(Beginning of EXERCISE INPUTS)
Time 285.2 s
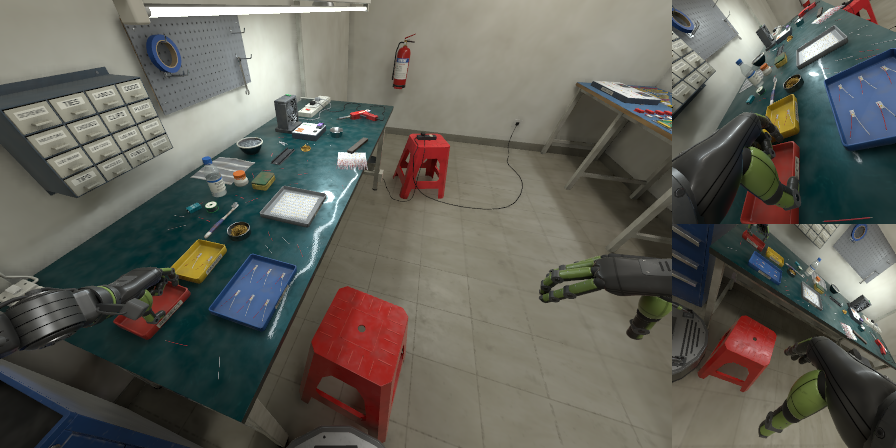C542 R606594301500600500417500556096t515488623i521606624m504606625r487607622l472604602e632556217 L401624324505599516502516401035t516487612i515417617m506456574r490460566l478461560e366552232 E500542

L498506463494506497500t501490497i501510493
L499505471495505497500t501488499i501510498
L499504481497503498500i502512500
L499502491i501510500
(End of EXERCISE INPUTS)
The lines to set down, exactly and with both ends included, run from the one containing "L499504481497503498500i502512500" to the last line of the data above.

L499504481497503498500i502512500
L499502491i501510500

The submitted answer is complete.